AI Learning YouTube News & VideosMachineBrain

Dier: Innovative TTS System by Toby and Jay at Nari Labs

Dier: Innovative TTS System by Toby and Jay at Nari Labs
Image copyright Youtube
Authors
    Published on
    Published on

In the realm of cutting-edge technology, a duo of ambitious undergraduates, Toby and Jay, have unleashed a groundbreaking TTS system known as Dier.
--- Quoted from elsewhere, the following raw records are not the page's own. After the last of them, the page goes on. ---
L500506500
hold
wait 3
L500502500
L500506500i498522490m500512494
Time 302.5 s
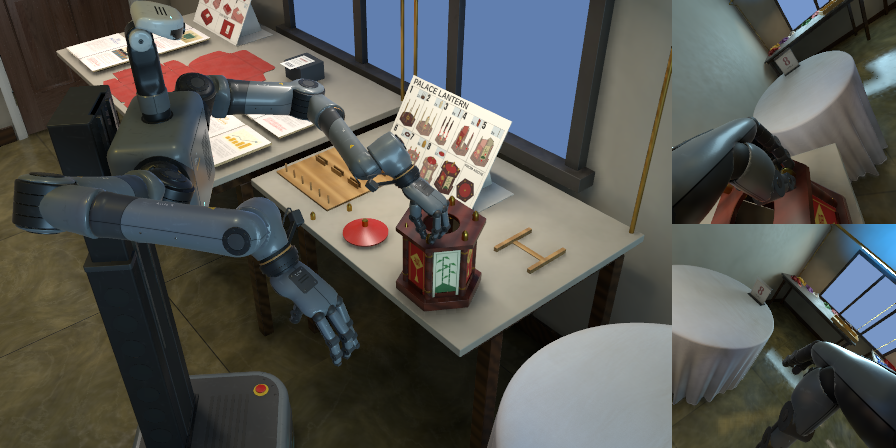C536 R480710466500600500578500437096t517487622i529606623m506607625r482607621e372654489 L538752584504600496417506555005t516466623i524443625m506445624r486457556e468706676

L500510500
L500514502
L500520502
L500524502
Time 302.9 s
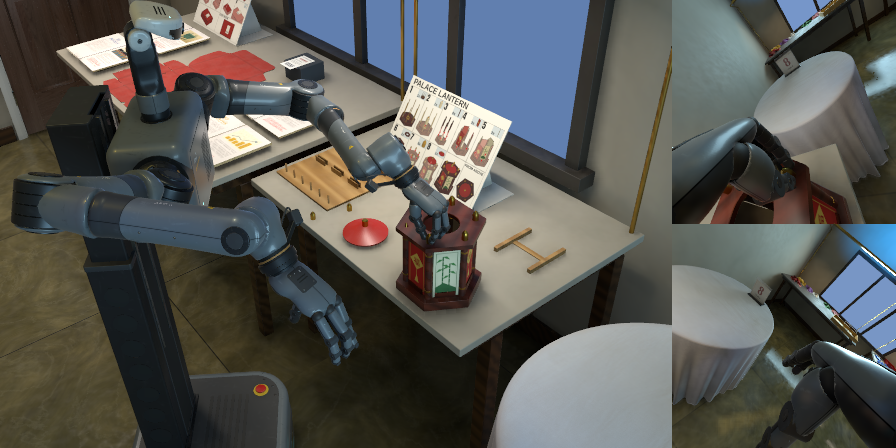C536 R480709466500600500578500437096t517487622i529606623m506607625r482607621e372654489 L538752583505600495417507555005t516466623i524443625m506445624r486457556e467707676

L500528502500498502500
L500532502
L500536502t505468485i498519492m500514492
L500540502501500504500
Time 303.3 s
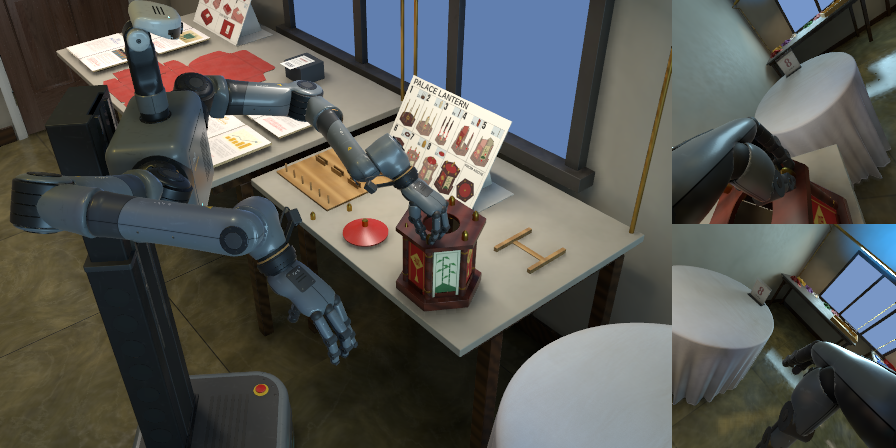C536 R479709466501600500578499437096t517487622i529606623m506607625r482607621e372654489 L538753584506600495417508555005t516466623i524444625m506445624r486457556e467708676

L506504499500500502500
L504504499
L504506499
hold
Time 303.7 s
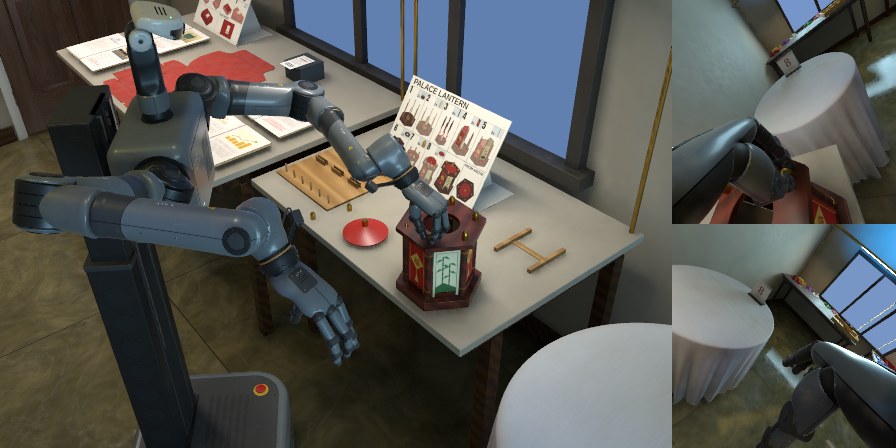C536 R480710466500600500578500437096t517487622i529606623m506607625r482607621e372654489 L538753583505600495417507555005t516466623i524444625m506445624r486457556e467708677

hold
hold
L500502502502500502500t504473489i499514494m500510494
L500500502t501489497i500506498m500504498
This 1.6 billion parameter marvel, birthed under the banner of Nari Labs, stands tall among industry giants like L1 Labs with its exceptional quality and control over scripts and voices. Drawing inspiration from the likes of Soundstorm and Parakeet, these young innovators faced the daunting challenge of compute power, ultimately harnessing Google's TPU research cloud grants to fuel their creation.

Dier, now available on GitHub and Hugging Face, offers enthusiasts a playground for text synthesis and voice cloning, promising an experience akin to the acclaimed Notebook LM podcast. However, the road to perfection was not without its bumps, as the team grappled with issues like audio speed and voice variation. Through clever segmentation of scripts and tinkering with audio speed using tools like librosa and rubber band, they managed to elevate the output quality, albeit with some quirks along the way.
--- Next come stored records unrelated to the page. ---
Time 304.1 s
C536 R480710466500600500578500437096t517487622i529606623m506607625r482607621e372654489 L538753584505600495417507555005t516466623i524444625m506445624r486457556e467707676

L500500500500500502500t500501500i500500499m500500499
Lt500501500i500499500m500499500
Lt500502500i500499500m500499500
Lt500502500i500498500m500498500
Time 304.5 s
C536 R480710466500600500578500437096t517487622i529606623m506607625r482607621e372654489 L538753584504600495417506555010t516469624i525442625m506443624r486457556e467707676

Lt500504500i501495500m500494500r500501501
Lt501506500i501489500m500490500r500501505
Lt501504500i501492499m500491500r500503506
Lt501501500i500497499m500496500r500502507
The model's use of classifier-free guidance plays a pivotal role in dictating audio speed, leading to innovative solutions like generating short audios for optimal results. Future plans include integrating Dier into the MLX audio library, expanding its reach and usability. While real-time applications may be a stretch, Dier's forte lies in crafting top-tier audio tailored for podcast-style content. Enthusiasts are urged to dive into the code, experiment with the system, and provide valuable feedback on its performance compared to established players like Kokuro.
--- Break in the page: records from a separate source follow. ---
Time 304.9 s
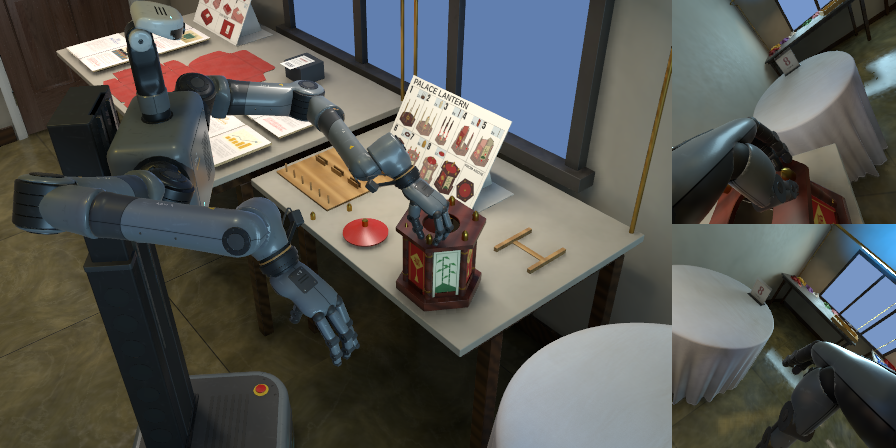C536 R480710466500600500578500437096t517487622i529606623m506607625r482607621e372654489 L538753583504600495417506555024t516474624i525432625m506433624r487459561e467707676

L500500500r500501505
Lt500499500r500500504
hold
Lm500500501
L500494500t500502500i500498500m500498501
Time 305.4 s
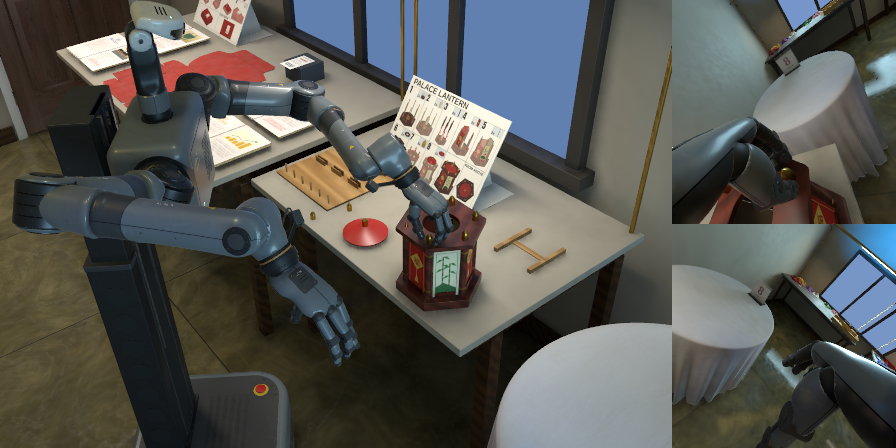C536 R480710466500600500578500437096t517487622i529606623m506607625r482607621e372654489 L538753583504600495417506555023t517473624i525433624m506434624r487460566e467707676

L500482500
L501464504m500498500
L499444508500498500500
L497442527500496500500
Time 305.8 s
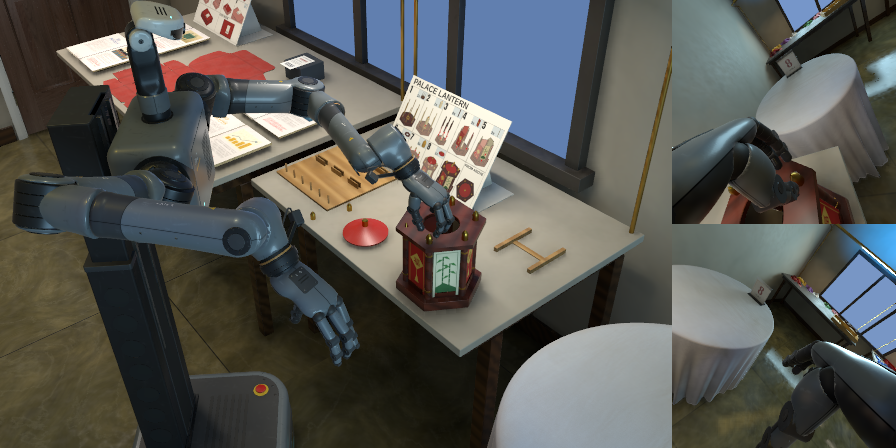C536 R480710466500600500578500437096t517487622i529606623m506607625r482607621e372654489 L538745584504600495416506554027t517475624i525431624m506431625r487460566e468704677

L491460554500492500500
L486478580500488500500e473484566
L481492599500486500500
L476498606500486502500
dier-innovative-tts-system-by-toby-and-jay-at-nari-labs

Image copyright Youtube

dier-innovative-tts-system-by-toby-and-jay-at-nari-labs

Image copyright Youtube

dier-innovative-tts-system-by-toby-and-jay-at-nari-labs

Image copyright Youtube

dier-innovative-tts-system-by-toby-and-jay-at-nari-labs

Image copyright Youtube

Watch Dia 1.6B TTS for NotebookLM Podcasts on Youtube

Viewer Reactions for Dia 1.6B TTS for NotebookLM Podcasts

Voice cloning is a popular topic of interest

Users are curious about fine-tuning the model for other languages

Some users are interested in the technical specifications for running the model

Comparison with other models like Kokoro is mentioned

Questions about audio stitching and maintaining consistent voices

Users are discussing the use of different TTS models for voice alternation

Some users express concerns about voice cloning and transitioning from Jax to Pytorch

Comparison with Google's unreleased TTS model is brought up

Users are impressed by the capabilities of the model and aspire to reach similar levels

Some users express jealousy over the model's development timeline and their own programming experience.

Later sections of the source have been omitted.